If there is something critically missing, report it.

  • Lines 125 ff.: A key component of this study are fungal mock communities representative for fermented meat, wine, cheese and sourdough. The authors write that the selection of those species was "based on an inventory of the most frequently described species in the literature". Yet, neither references for the literature sources used for that purpose nor further methodological insight how these species were selected are given.
  • Lines 294 ff.: Which algorithms were used here? UPARSE or UNOISE (i.e. OTU- or ZOTU delineation)? If UPARSE the comparison of perfectly reconstructed sequences (Fig. 5) would not be sound since OTUs would be compared to ASVs.
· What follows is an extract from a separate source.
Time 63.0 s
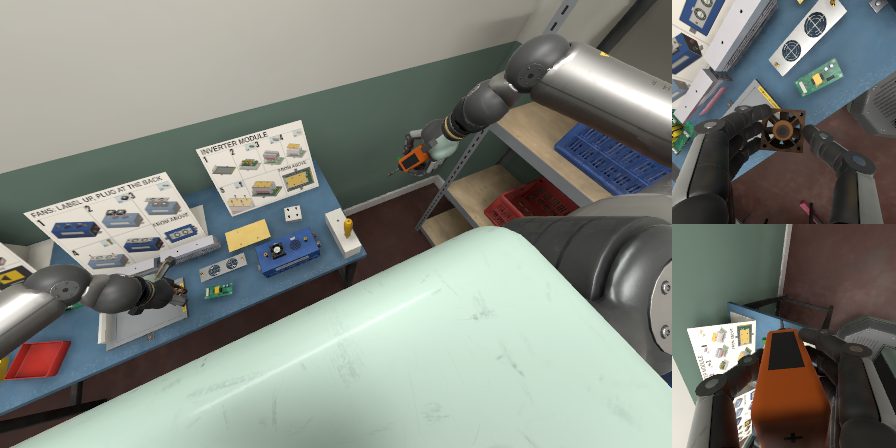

Similarly, was QIIME2 used with the DADA2 plugin or using a OTU clustering algorithm?

Provide specific suggestions for improvements.

  • Ad Fig. 5: In my opinion, the outcomes of the benchmark of the pipelines used would be more clear and transparent if the results from all four marker sites would be presented separately and not mixed together.
  • Consider re-running some of the analyses using the current version of UNITE (v9.0). The version used here is >2 years old and since then ~9x more fungal sequences and >25% more fungal reference sequences have been added to the database.
  • Colours with better contrast could be picked in the Fig. 8 to discriminate partially and perfectly reconstructed sequences.